Witnesses told police that a car drove up Old York Road, paused at the intersection of East 36th Street, and someone inside opened fire. Shots were returned, police said. Neighbors said they heard between four to six shots, in rapid succession. The porch where McKenzie was sitting was four homes away from the street corner.

A 21-year-old woman suffered graze wounds to her chin and hand, police said. She was not identified.

A man admitted himself at a nearby hospital with a gunshot wound, and Rodriguez called him a "person of interest" in the shooting. Investigators believe they also recovered a car that was involved.


"We believe we're making quick progress," Deputy Police Commissioner Dean Palmere said.

Lipford, McKenzie's father, stood on the porch looking through his phone at pictures of the girl. One showed the girl with braids and beads in her hair.

"I just did that yesterday," Lipford said. He flipped to a birthday video where she was dressed in pink, then another taken at Port Discovery. Viewing the images caused the girl's mother to be overcome with grief, and they disappeared back into the family home.

Nyah Vanterpool, a resident who worked as a community activist with the Greater Homewood Community Corporation, said he was stunned the shooting occurred in the "proud" and active neighborhood.

The neighborhood is perhaps best known for its farmers' market and its proximity to the former Memorial Stadium, where the Baltimore Orioles played from 1954 until 1991. The stadium was demolished in 2001 and is now home to a YMCA, a tidy playground and youth baseball field, and a skilled nursing facility.

Residents also have cheered the rebuilding of Waverly Elementary/Middle School, one of the first new school projects in the city in recent decades.

Patricia Taylor, president of the Waverly Improvement Association, said residents have been vigilant against crime, though she said there is a problem with gangs. Neighbors are afraid to call police to report crimes, she said.

"A lot of people want to be responsible, but they're afraid of retaliation," Taylor said.

Taylor said a recent shooting prompted a regular, visible police presence — until last week. "I used to see an officer either in the morning or afternoon," Taylor said. "In the last week I haven't seen anything."

Homicide detectives were investigating two other killings that occurred overnight Thursday.
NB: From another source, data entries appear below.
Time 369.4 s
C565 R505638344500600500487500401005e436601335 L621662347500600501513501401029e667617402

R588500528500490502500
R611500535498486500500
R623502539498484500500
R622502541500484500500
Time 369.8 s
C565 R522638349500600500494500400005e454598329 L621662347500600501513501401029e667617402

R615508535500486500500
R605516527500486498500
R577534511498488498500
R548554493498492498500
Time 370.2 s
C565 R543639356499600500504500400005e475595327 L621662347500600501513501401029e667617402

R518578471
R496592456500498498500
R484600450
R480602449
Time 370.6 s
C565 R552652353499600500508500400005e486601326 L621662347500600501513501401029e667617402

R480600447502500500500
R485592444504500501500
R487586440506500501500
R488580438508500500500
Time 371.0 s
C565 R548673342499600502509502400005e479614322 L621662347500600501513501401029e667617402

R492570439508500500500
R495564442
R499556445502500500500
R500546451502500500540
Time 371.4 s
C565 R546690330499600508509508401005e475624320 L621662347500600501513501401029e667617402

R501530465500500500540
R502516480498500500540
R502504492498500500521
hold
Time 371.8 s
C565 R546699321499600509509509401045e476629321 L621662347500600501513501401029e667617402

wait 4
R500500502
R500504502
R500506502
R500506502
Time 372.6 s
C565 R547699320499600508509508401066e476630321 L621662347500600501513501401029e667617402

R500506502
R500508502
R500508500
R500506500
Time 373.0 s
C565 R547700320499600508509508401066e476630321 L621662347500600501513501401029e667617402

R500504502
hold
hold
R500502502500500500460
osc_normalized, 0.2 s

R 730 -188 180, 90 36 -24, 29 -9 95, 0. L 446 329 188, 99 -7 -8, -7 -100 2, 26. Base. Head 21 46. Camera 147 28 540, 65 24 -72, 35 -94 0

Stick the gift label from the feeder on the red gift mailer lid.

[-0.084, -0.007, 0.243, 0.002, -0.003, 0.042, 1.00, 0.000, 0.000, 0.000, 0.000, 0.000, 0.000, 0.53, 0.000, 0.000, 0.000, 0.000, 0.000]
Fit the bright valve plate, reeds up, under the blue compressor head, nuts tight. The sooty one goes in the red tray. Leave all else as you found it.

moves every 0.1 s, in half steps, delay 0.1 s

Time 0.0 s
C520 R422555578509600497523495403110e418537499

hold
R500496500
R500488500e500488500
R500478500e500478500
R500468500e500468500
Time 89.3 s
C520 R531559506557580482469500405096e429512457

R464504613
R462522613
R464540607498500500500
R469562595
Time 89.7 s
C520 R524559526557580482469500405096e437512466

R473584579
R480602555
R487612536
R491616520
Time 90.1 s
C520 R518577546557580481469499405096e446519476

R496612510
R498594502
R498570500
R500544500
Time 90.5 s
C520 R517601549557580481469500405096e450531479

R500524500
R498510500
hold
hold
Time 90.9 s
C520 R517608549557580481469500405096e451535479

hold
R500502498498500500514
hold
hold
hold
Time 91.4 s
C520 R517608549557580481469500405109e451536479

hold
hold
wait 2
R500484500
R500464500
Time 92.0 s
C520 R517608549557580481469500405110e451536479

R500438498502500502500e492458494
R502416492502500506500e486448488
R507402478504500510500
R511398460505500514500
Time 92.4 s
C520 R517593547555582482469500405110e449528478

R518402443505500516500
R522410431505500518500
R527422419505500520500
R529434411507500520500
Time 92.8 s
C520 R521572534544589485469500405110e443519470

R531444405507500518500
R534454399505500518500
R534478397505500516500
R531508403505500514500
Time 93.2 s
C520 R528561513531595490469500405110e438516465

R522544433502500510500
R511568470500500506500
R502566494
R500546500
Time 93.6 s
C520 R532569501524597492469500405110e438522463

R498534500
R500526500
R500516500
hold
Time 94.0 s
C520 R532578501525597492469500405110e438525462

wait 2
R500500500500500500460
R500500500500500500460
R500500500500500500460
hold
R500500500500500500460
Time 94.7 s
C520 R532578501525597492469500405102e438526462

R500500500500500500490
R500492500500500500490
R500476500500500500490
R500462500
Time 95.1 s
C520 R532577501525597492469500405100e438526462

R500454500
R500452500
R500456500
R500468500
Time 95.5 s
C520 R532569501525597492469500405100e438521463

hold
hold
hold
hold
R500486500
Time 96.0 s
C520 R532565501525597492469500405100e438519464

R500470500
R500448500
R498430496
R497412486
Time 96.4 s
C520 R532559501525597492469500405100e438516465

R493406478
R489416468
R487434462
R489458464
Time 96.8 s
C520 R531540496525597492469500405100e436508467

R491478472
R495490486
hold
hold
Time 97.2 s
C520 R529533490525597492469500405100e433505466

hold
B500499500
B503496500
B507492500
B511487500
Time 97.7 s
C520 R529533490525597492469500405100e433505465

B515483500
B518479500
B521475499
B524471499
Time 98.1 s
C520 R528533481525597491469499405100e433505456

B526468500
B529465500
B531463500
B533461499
Early Friday morning, a man was fatally shot in the 500 block of Yale Ave. in the Yale Heights neighborhood of Southwest Baltimore. And just before midnight Thursday, two men were shot — one of them fatally — in the 4700 block of Wilern Ave. in Northwest Baltimore. The victims were not identified by police Friday.

Anyone with information was asked to call homicide detectives at 410-396-2100.